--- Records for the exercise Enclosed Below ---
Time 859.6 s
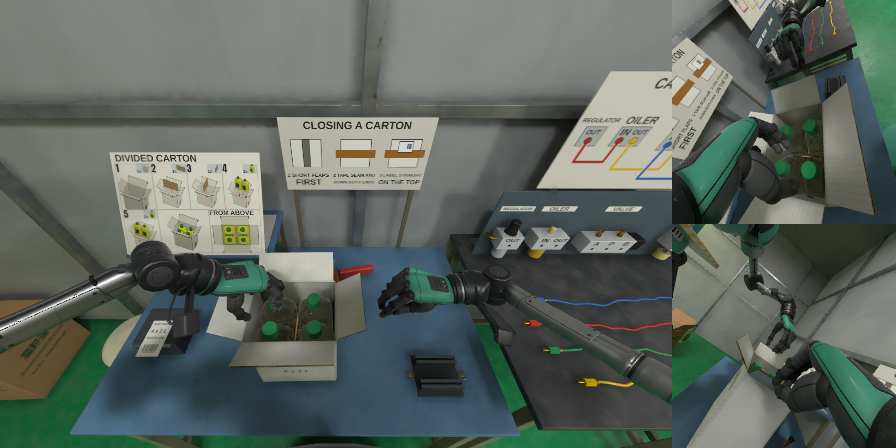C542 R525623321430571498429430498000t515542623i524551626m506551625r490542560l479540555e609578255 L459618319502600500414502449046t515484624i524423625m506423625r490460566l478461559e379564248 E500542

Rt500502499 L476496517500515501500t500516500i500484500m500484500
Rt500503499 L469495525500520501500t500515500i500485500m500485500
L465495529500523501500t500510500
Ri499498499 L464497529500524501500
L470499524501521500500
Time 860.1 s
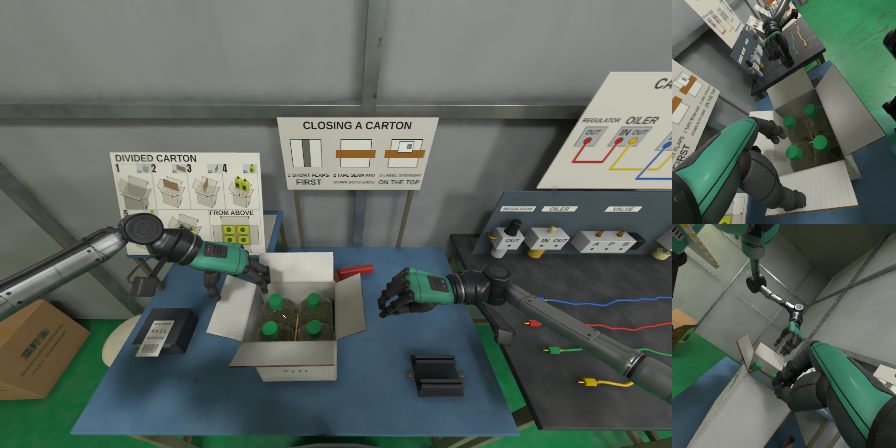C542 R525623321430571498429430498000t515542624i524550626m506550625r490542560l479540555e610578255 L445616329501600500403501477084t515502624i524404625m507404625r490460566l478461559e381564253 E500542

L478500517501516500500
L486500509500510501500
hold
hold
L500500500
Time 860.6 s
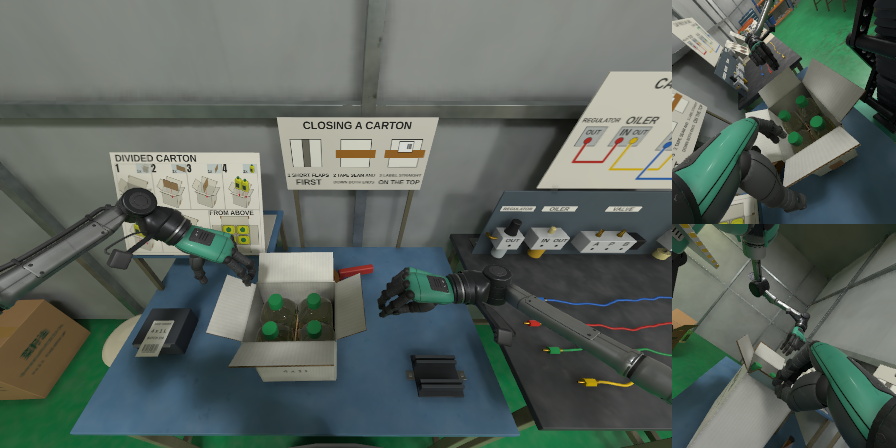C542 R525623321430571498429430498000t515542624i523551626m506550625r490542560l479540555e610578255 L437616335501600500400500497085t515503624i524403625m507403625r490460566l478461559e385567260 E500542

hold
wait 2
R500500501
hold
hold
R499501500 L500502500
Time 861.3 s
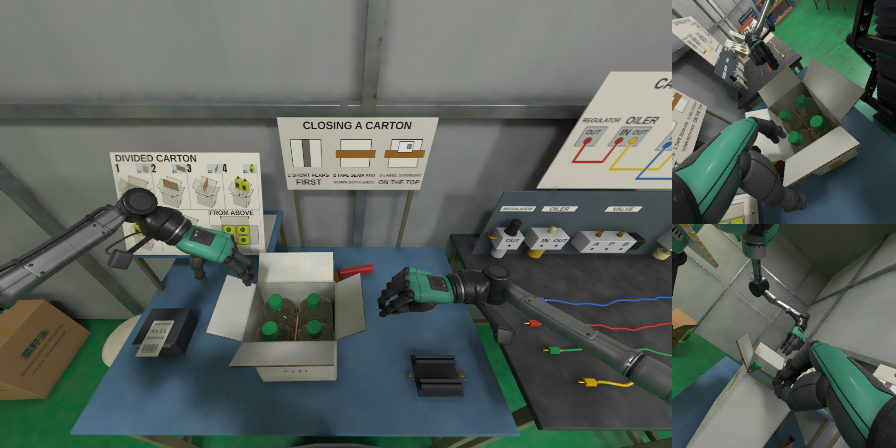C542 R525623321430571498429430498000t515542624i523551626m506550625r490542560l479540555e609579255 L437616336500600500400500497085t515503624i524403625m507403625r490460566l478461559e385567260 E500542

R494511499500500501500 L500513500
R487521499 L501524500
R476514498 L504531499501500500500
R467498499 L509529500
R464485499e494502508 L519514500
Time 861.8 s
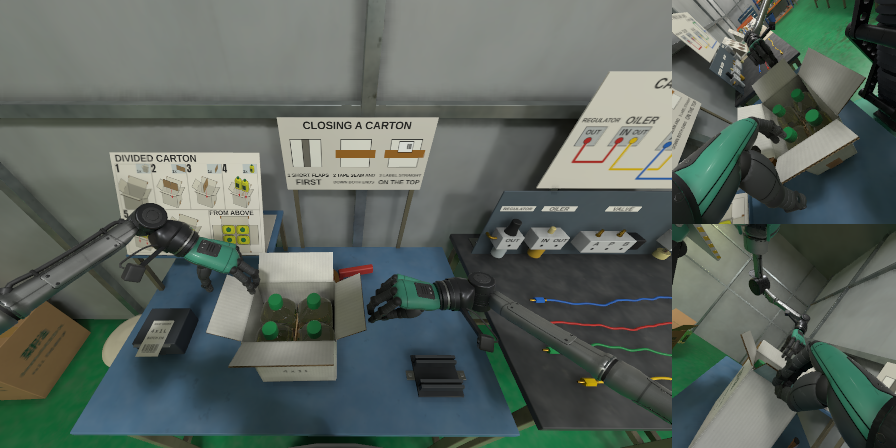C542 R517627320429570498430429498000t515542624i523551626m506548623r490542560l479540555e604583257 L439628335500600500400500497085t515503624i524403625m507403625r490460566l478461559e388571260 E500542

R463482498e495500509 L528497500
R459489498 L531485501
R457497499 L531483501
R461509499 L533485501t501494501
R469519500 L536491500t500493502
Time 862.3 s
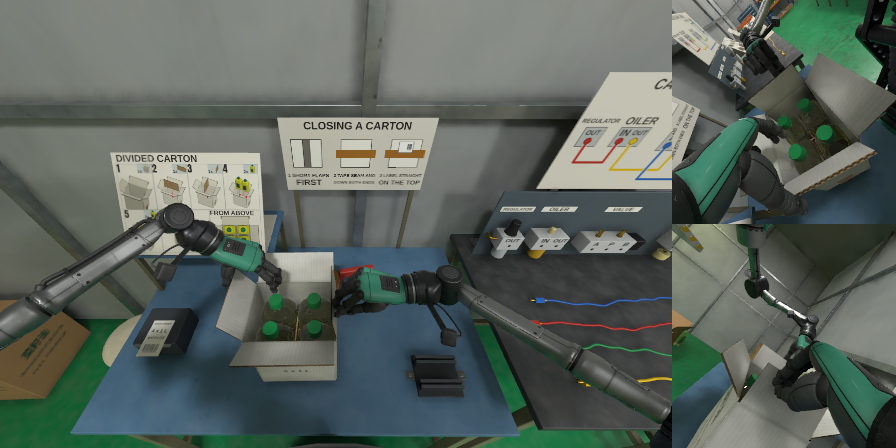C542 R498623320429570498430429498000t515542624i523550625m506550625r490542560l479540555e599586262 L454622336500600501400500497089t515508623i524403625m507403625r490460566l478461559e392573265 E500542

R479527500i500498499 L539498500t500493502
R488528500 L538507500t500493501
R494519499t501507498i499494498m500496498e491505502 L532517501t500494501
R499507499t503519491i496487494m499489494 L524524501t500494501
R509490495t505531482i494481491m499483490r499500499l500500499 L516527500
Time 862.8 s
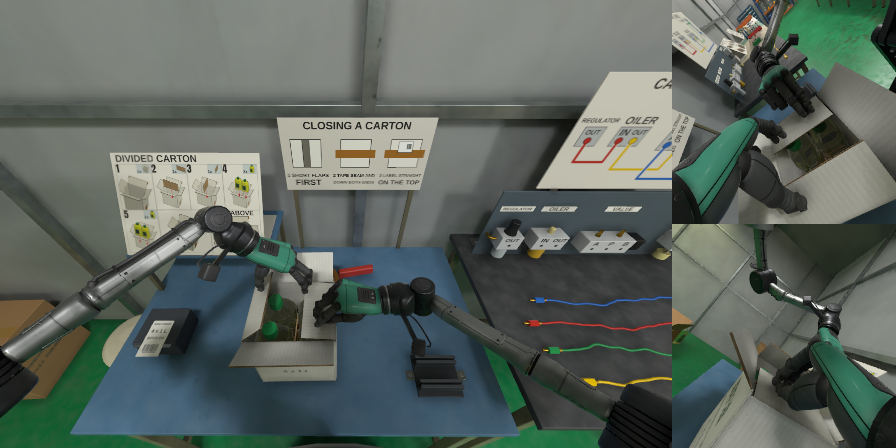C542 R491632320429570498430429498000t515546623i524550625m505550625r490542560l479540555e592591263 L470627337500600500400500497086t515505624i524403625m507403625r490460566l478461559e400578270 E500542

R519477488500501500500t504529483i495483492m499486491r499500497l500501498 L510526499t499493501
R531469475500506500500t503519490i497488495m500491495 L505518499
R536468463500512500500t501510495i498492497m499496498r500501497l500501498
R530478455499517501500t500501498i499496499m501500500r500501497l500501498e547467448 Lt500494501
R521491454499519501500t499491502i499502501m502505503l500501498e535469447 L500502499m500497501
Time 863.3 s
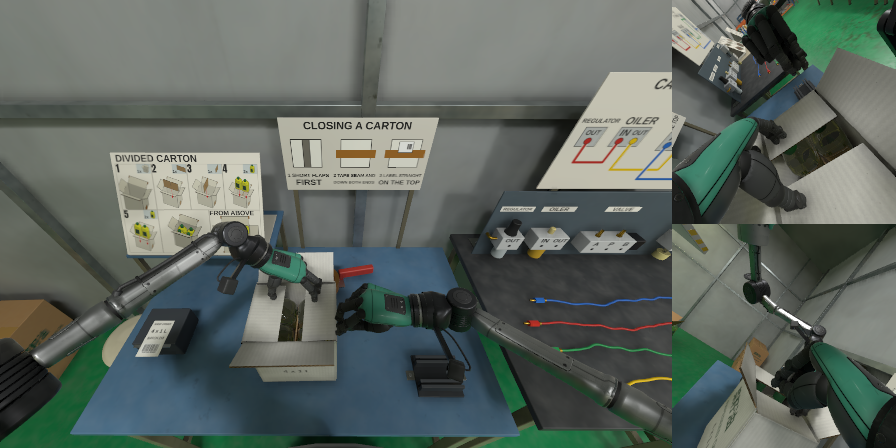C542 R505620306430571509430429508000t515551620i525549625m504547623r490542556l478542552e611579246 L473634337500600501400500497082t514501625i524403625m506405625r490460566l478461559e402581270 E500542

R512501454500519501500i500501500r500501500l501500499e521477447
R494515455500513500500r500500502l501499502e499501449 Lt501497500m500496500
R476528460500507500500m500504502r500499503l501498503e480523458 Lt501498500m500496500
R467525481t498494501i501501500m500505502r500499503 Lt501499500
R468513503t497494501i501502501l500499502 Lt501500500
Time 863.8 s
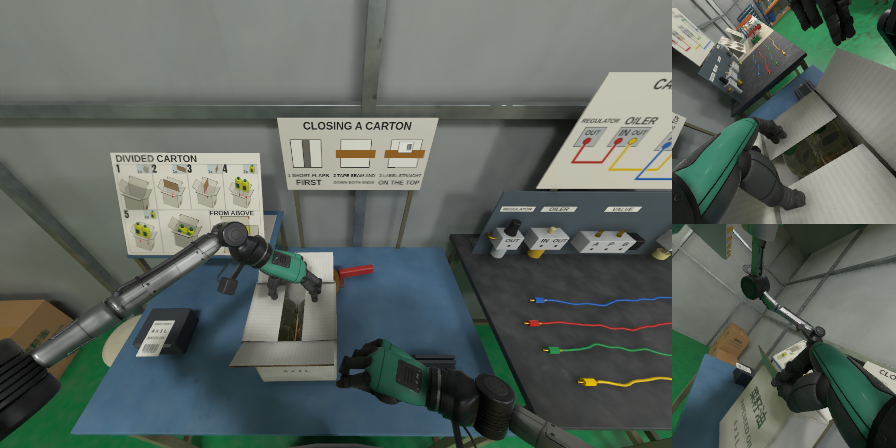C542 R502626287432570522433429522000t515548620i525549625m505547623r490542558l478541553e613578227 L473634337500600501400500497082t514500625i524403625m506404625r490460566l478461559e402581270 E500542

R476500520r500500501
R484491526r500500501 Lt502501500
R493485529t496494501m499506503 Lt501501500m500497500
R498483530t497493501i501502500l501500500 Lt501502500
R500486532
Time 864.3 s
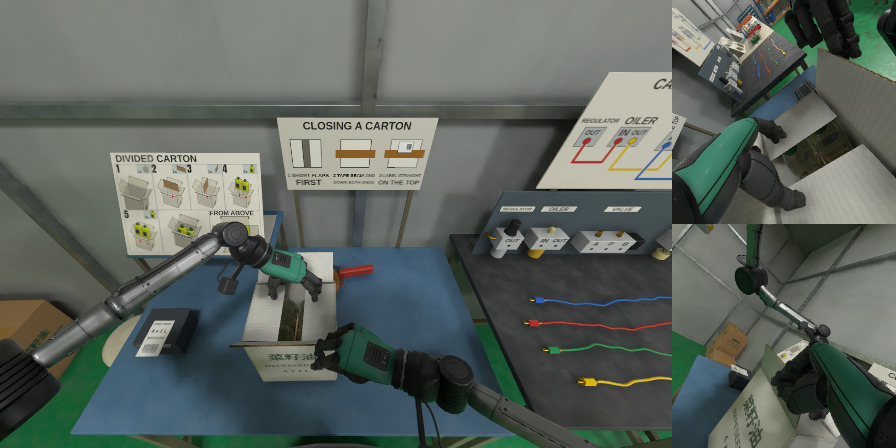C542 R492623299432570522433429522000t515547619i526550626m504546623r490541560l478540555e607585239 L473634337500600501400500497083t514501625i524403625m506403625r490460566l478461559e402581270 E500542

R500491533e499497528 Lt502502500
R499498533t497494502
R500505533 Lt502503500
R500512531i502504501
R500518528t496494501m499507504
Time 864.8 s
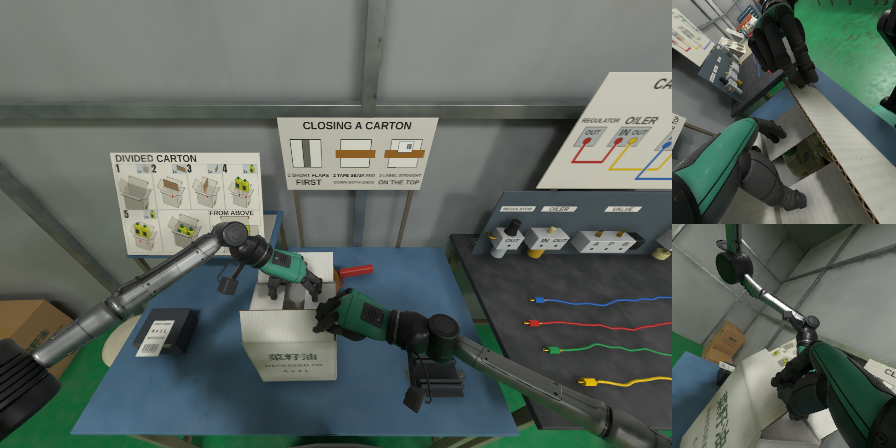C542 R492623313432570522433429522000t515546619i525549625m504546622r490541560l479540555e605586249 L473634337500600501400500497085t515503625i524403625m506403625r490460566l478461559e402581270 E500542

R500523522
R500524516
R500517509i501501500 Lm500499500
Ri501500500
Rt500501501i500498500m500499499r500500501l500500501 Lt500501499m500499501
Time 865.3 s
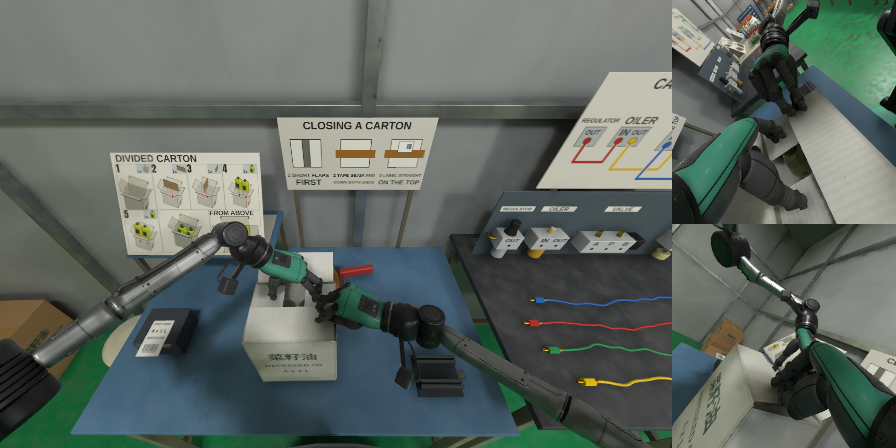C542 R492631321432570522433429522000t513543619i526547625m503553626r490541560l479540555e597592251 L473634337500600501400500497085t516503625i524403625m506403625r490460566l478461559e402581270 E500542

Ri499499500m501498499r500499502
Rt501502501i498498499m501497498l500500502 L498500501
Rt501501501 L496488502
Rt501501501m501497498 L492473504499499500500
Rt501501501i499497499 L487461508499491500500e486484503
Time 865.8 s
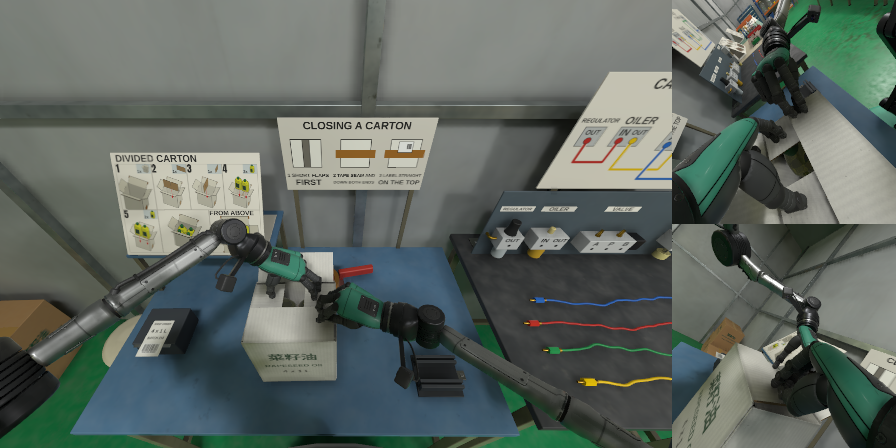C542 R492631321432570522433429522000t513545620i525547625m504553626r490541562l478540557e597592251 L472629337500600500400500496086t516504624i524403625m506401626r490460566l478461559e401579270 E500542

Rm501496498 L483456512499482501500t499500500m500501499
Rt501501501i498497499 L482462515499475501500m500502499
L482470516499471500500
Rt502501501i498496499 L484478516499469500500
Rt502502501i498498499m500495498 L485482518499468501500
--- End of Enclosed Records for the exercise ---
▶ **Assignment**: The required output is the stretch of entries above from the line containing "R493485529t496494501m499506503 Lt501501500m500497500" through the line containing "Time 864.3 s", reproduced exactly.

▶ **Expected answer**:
R493485529t496494501m499506503 Lt501501500m500497500
R498483530t497493501i501502500l501500500 Lt501502500
R500486532
Time 864.3 s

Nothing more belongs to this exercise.